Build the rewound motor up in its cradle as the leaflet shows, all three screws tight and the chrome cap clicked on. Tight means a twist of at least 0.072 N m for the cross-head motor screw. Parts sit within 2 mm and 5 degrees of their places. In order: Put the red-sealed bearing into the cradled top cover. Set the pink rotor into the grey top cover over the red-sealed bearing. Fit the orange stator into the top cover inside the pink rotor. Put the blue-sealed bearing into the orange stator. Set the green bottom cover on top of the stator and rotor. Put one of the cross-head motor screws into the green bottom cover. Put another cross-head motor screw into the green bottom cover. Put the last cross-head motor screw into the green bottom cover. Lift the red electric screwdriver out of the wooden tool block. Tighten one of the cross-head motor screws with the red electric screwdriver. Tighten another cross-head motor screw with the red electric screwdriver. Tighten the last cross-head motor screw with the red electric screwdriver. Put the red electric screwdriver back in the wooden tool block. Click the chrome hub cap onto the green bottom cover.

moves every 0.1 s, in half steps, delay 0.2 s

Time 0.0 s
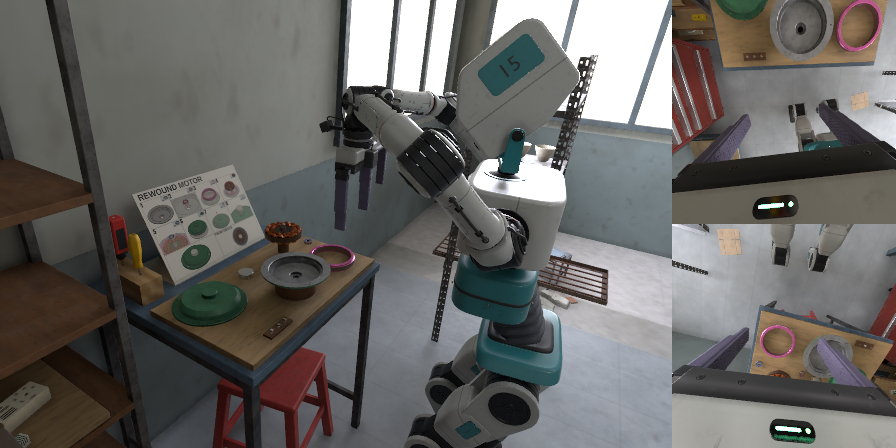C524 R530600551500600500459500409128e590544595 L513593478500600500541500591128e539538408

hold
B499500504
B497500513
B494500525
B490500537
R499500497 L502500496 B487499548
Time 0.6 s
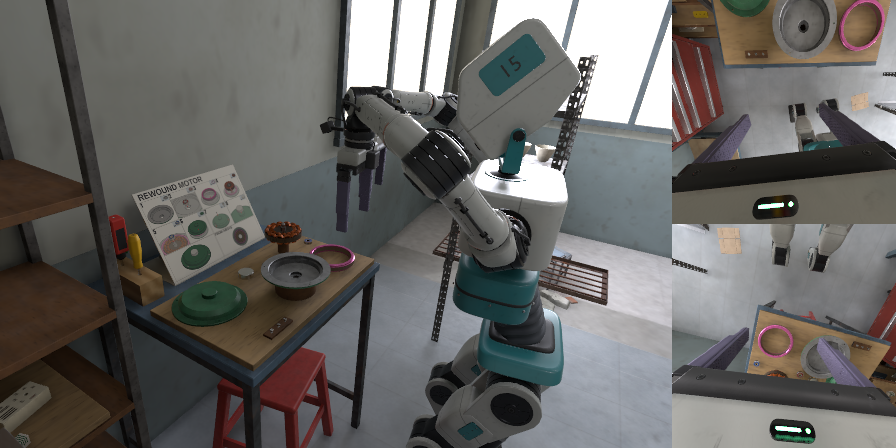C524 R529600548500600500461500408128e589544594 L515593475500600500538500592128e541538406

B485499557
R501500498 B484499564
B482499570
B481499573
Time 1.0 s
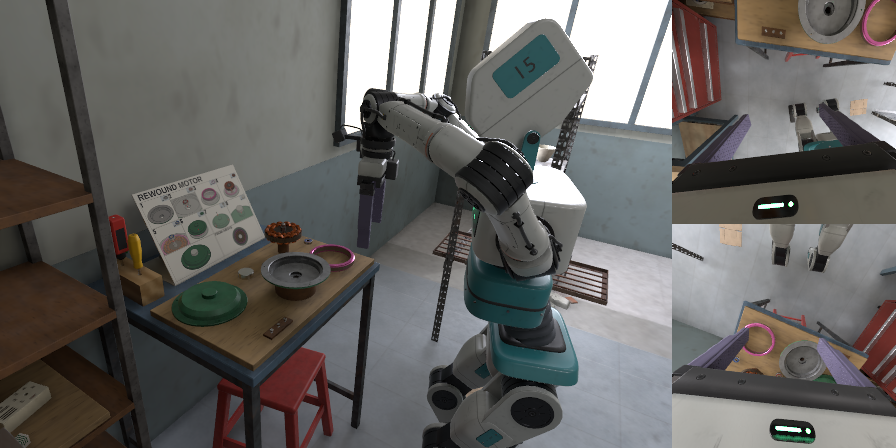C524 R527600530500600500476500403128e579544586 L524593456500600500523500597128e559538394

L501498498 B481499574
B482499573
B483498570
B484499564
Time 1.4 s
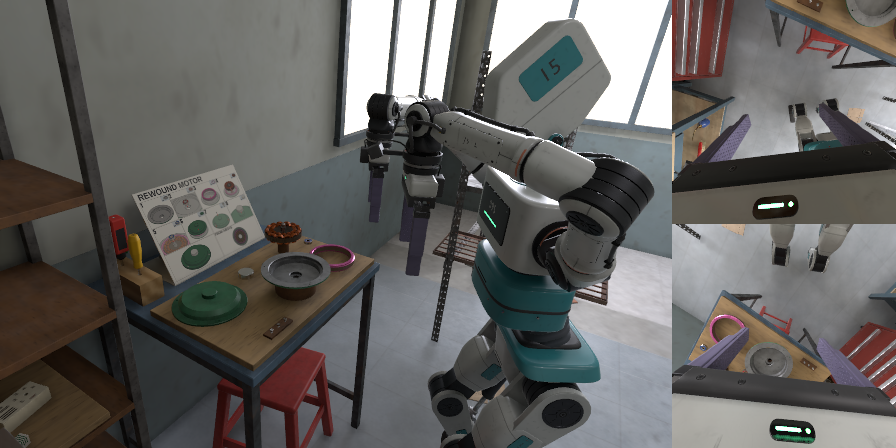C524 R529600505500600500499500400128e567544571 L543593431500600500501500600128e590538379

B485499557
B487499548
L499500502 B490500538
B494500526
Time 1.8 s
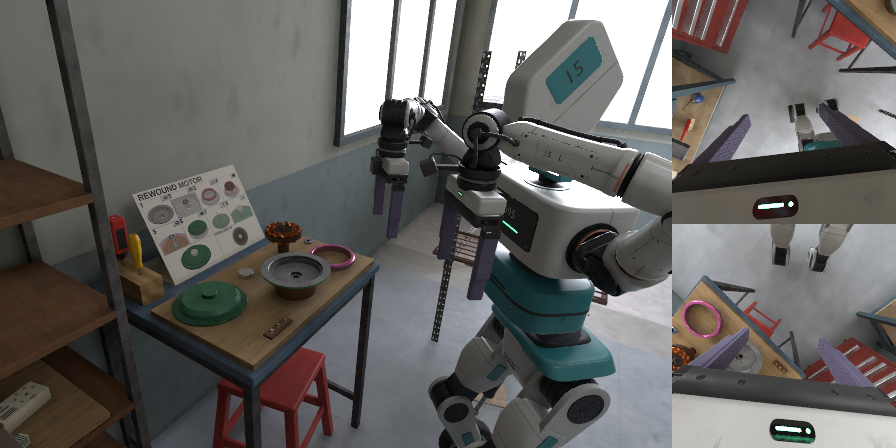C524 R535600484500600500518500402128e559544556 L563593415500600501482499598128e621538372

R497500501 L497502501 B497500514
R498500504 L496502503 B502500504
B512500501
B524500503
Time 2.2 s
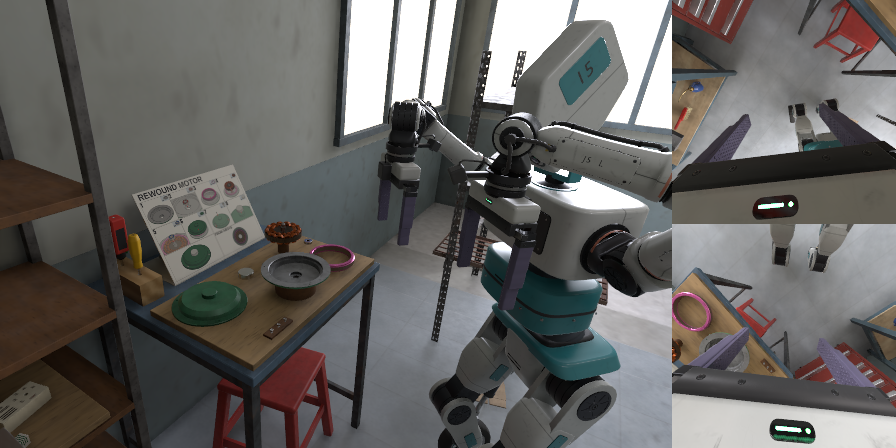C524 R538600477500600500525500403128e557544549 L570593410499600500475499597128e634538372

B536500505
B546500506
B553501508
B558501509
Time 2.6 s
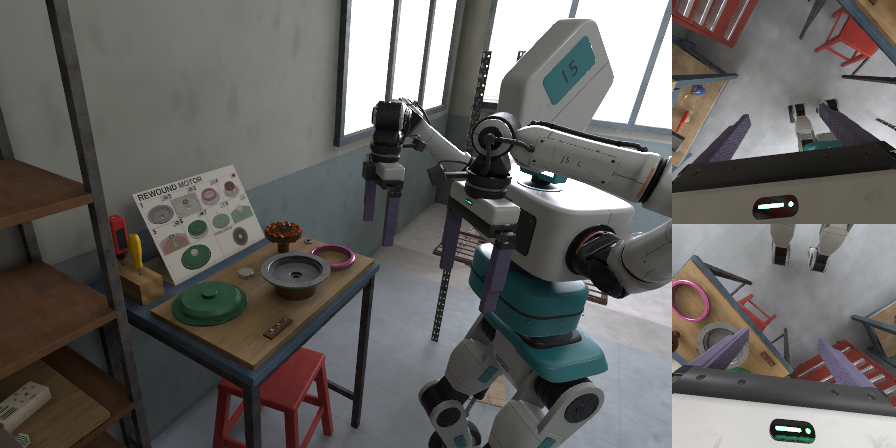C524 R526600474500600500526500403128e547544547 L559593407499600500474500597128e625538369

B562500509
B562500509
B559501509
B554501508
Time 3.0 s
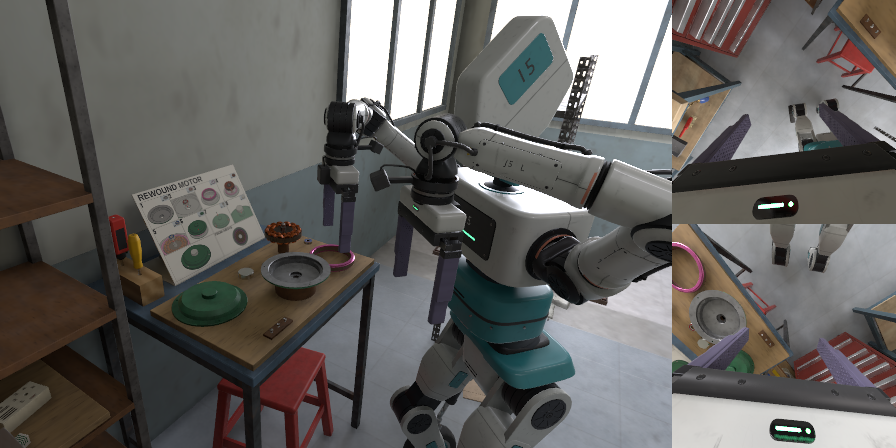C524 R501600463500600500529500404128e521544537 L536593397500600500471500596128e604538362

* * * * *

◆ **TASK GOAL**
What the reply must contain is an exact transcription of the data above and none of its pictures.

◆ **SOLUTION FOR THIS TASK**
Build the rewound motor up in its cradle as the leaflet shows, all three screws tight and the chrome cap clicked on. Tight means a twist of at least 0.072 N m for the cross-head motor screw. Parts sit within 2 mm and 5 degrees of their places. In order: Put the red-sealed bearing into the cradled top cover. Set the pink rotor into the grey top cover over the red-sealed bearing. Fit the orange stator into the top cover inside the pink rotor. Put the blue-sealed bearing into the orange stator. Set the green bottom cover on top of the stator and rotor. Put one of the cross-head motor screws into the green bottom cover. Put another cross-head motor screw into the green bottom cover. Put the last cross-head motor screw into the green bottom cover. Lift the red electric screwdriver out of the wooden tool block. Tighten one of the cross-head motor screws with the red electric screwdriver. Tighten another cross-head motor screw with the red electric screwdriver. Tighten the last cross-head motor screw with the red electric screwdriver. Put the red electric screwdriver back in the wooden tool block. Click the chrome hub cap onto the green bottom cover.

moves every 0.1 s, in half steps, delay 0.2 s

Time 0.0 s
C524 R530600551500600500459500409128e590544595 L513593478500600500541500591128e539538408

hold
B499500504
B497500513
B494500525
B490500537
R499500497 L502500496 B487499548
Time 0.6 s
C524 R529600548500600500461500408128e589544594 L515593475500600500538500592128e541538406

B485499557
R501500498 B484499564
B482499570
B481499573
Time 1.0 s
C524 R527600530500600500476500403128e579544586 L524593456500600500523500597128e559538394

L501498498 B481499574
B482499573
B483498570
B484499564
Time 1.4 s
C524 R529600505500600500499500400128e567544571 L543593431500600500501500600128e590538379

B485499557
B487499548
L499500502 B490500538
B494500526
Time 1.8 s
C524 R535600484500600500518500402128e559544556 L563593415500600501482499598128e621538372

R497500501 L497502501 B497500514
R498500504 L496502503 B502500504
B512500501
B524500503
Time 2.2 s
C524 R538600477500600500525500403128e557544549 L570593410499600500475499597128e634538372

B536500505
B546500506
B553501508
B558501509
Time 2.6 s
C524 R526600474500600500526500403128e547544547 L559593407499600500474500597128e625538369

B562500509
B562500509
B559501509
B554501508
Time 3.0 s
C524 R501600463500600500529500404128e521544537 L536593397500600500471500596128e604538362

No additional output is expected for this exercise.